Common Cause Urges Florida Senators to Vote Against Anti-Protest Bill

Today, the Florida Senate is scheduled to vote on House Bill 1, which would: create new criminal penalties for protesting; shield those who kill or injure people engaged in protesting; allow the Governor and his cabinet to alter municipal budgets; and open municipalities up to lawsuits for unlimited damages after protests. The bill was first proposed by Gov. Ron DeSantis last fall, during Black Lives Matter protests about police brutality and the murders of George Floyd, Breonna Taylor and the many lives lost before them.

The Florida House passed the bill on March 26, 2021.

Read April 8, 2021 full statement by Keshia Morris Desir, Mass Incarceration Project Manager for Common Cause here.

 

Statement of Keshia Morris Desir, Mass Incarceration Project Manager for Common Cause

Florida is poised to make history – and not in a good way.  

Today, the Senate will vote on a bill that will stifle free speech. It will undermine Floridians’ First Amendment right to assemble and ‘petition the Government for a redress of grievances’ – while providing special protections for monuments, memorials and historical markers.

The same bill also preempts municipalities’ ability to control their own budgets, and saddles Florida taxpayers with millions of dollars of unnecessary government spending.

It may be popular with some Florida politicians, but Common Cause Florida members are firmly opposed to it.

More than 5,000 of our members have contacted their elected officials to urge them to vote against the bill.

Our members believe that giving state officials veto power over municipal budgets is state overreach. Municipal governments should be able to control their own budgets, and not have those budgets second-guessed by Tallahassee politicians.

Our members are also extremely concerned that the bill will give Gov. DeSantis and his allies the power to shut down any speech they disagree with.

In the rush to pass this bill, the Florida Legislature does not seem to be considering its long-term costs.

The financial costs are at least partly quantifiable: one analysis calculated that increased incarceration, attributable to the bill, will cost taxpayers $6.6 – $17.5 million per year.

But the bill will also increase municipalities’ insurance costs, by an unknown amount, because it will encourage civil lawsuits seeking unlimited damages.

It will cut sales tax and property tax revenues, by an unknown amount, while increasing the need for public assistance. Increased incarceration has long-term economic and family impacts – and the Florida Legislature has not considered those costs for this bill.

But the biggest long-term cost will be to Floridians’ ability to participate in a free and fair democracy through protest.
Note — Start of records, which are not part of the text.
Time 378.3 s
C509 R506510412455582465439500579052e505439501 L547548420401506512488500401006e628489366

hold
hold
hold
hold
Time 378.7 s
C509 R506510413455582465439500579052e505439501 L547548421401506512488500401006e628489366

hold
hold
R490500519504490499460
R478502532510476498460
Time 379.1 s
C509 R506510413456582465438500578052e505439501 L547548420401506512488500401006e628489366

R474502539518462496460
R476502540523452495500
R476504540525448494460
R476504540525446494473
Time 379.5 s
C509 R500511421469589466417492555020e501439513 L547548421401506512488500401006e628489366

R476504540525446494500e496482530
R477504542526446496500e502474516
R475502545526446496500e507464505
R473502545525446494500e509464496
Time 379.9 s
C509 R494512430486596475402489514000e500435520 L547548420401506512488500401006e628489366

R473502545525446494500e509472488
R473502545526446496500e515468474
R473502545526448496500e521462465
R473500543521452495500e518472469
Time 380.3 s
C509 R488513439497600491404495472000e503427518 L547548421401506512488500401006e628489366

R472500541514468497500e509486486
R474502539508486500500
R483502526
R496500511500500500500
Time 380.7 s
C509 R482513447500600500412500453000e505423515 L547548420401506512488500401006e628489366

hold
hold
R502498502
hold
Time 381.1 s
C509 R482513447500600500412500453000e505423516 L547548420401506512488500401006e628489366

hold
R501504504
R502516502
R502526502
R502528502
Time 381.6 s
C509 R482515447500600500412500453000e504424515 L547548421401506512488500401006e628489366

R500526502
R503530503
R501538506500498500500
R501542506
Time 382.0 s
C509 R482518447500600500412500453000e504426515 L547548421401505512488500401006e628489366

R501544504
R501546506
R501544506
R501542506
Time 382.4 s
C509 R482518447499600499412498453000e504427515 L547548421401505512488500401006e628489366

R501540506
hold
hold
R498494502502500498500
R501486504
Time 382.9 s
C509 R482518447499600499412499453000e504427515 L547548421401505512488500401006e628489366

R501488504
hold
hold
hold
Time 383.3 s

There are already laws on the books with penalties for violence and vandalism. This bill is not needed to address those.

The purpose of this bill is clear — to block communities from creating power.

Senators’ vote on this bill, today, will show whether they support their Black and brown constituents – or whether they’re willing to silence those voices who still must petition to be heard in our democracy.